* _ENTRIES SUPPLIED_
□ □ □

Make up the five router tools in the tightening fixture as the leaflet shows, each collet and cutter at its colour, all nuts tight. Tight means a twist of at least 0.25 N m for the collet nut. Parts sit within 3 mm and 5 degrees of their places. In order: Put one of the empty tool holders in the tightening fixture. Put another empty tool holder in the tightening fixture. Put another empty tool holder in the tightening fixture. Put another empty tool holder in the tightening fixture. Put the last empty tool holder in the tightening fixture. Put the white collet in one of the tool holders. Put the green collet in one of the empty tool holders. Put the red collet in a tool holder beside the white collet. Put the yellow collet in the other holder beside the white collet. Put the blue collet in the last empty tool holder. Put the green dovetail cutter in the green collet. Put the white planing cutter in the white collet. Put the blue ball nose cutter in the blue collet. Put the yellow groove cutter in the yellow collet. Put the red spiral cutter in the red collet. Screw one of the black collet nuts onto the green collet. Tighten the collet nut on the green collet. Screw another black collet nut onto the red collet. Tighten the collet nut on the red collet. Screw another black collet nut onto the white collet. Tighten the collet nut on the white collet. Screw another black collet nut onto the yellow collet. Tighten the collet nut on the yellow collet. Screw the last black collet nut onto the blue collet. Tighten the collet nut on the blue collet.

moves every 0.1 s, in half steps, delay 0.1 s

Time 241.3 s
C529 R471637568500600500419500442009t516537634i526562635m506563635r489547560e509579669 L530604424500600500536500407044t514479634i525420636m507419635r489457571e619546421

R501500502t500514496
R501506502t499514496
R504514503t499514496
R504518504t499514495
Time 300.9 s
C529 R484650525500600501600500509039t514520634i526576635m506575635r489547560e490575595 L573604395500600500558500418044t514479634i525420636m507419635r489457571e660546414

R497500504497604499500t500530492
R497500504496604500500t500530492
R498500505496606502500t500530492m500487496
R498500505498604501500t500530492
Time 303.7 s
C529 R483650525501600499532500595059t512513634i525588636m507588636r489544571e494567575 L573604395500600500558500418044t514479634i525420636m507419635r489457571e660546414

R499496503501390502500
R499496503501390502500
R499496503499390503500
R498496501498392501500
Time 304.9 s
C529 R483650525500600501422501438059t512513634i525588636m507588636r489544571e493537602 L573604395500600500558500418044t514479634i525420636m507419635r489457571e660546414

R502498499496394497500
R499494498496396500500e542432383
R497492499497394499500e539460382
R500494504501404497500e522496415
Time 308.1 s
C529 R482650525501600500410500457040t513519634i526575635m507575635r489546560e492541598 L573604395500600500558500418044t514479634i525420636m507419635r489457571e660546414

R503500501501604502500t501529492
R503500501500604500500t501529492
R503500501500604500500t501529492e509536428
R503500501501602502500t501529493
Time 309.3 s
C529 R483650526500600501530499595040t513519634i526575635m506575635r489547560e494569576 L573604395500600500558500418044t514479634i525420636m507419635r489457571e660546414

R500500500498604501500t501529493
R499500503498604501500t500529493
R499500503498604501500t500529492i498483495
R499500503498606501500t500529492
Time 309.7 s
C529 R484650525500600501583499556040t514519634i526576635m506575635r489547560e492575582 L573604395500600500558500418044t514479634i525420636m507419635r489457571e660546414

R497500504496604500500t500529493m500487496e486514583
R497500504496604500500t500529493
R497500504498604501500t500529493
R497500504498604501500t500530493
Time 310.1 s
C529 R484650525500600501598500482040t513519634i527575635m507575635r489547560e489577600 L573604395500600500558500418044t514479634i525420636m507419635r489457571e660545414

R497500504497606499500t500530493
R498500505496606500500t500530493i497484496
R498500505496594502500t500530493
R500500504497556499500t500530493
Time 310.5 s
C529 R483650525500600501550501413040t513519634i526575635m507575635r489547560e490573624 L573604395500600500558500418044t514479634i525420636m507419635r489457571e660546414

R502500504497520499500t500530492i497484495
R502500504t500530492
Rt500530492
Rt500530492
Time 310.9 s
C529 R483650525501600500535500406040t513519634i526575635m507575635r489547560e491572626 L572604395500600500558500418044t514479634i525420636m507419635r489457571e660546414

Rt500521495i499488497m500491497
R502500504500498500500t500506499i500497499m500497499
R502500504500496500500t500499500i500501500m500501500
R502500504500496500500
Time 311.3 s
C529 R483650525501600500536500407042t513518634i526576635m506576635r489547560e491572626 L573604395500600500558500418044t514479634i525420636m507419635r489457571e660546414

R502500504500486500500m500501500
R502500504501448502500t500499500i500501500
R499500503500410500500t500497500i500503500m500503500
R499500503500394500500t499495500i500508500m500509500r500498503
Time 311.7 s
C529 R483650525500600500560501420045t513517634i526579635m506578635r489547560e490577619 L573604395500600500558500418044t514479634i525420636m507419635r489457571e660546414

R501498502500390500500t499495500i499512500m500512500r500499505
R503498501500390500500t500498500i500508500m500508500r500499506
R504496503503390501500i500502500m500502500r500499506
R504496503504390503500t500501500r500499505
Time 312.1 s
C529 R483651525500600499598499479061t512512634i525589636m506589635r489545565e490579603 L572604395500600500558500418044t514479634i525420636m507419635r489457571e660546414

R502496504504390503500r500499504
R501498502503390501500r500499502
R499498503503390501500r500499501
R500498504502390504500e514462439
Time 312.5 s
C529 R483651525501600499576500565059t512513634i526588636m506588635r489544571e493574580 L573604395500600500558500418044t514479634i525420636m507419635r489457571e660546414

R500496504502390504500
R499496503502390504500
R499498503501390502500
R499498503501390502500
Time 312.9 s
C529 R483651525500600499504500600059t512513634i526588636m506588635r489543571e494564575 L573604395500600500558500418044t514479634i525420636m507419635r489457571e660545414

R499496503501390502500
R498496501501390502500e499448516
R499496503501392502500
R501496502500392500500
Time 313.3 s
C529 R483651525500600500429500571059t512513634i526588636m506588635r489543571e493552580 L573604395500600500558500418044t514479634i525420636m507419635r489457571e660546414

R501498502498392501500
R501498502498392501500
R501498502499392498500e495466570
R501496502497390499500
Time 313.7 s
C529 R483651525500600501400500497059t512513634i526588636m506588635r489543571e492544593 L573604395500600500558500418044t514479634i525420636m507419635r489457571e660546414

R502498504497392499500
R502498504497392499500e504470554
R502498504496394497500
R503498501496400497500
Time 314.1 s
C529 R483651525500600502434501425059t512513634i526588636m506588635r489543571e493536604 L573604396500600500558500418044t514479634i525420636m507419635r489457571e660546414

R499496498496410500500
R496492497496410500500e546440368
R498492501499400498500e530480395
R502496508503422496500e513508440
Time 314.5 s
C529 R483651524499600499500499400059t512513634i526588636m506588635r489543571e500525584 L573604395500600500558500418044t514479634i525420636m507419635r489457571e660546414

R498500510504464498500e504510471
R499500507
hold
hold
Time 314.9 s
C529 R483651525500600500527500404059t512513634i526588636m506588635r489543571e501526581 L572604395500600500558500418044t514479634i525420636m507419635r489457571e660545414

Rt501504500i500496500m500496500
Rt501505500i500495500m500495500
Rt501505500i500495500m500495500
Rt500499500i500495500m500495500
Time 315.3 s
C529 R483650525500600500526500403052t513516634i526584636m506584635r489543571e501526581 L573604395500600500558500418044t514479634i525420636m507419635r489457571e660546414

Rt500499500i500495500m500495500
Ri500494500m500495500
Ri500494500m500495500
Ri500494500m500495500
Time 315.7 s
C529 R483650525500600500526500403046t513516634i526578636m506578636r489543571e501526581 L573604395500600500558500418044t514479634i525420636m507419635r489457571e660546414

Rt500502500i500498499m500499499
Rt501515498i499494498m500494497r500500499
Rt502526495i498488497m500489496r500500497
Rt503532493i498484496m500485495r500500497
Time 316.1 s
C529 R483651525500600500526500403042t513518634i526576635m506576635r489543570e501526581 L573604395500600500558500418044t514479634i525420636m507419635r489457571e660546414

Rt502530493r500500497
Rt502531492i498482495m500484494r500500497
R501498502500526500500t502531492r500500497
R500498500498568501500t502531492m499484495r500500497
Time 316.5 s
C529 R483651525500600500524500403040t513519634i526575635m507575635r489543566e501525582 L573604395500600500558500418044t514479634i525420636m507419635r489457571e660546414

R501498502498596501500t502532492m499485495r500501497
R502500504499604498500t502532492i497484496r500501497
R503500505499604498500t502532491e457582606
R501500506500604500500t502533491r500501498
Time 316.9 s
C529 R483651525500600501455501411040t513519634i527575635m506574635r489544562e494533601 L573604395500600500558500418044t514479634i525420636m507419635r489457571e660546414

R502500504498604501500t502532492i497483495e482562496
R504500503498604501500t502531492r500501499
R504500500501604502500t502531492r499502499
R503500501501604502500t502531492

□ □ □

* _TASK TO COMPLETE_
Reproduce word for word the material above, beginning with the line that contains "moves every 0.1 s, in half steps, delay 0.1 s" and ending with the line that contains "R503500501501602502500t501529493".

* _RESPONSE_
moves every 0.1 s, in half steps, delay 0.1 s

Time 241.3 s
C529 R471637568500600500419500442009t516537634i526562635m506563635r489547560e509579669 L530604424500600500536500407044t514479634i525420636m507419635r489457571e619546421

R501500502t500514496
R501506502t499514496
R504514503t499514496
R504518504t499514495
Time 300.9 s
C529 R484650525500600501600500509039t514520634i526576635m506575635r489547560e490575595 L573604395500600500558500418044t514479634i525420636m507419635r489457571e660546414

R497500504497604499500t500530492
R497500504496604500500t500530492
R498500505496606502500t500530492m500487496
R498500505498604501500t500530492
Time 303.7 s
C529 R483650525501600499532500595059t512513634i525588636m507588636r489544571e494567575 L573604395500600500558500418044t514479634i525420636m507419635r489457571e660546414

R499496503501390502500
R499496503501390502500
R499496503499390503500
R498496501498392501500
Time 304.9 s
C529 R483650525500600501422501438059t512513634i525588636m507588636r489544571e493537602 L573604395500600500558500418044t514479634i525420636m507419635r489457571e660546414

R502498499496394497500
R499494498496396500500e542432383
R497492499497394499500e539460382
R500494504501404497500e522496415
Time 308.1 s
C529 R482650525501600500410500457040t513519634i526575635m507575635r489546560e492541598 L573604395500600500558500418044t514479634i525420636m507419635r489457571e660546414

R503500501501604502500t501529492
R503500501500604500500t501529492
R503500501500604500500t501529492e509536428
R503500501501602502500t501529493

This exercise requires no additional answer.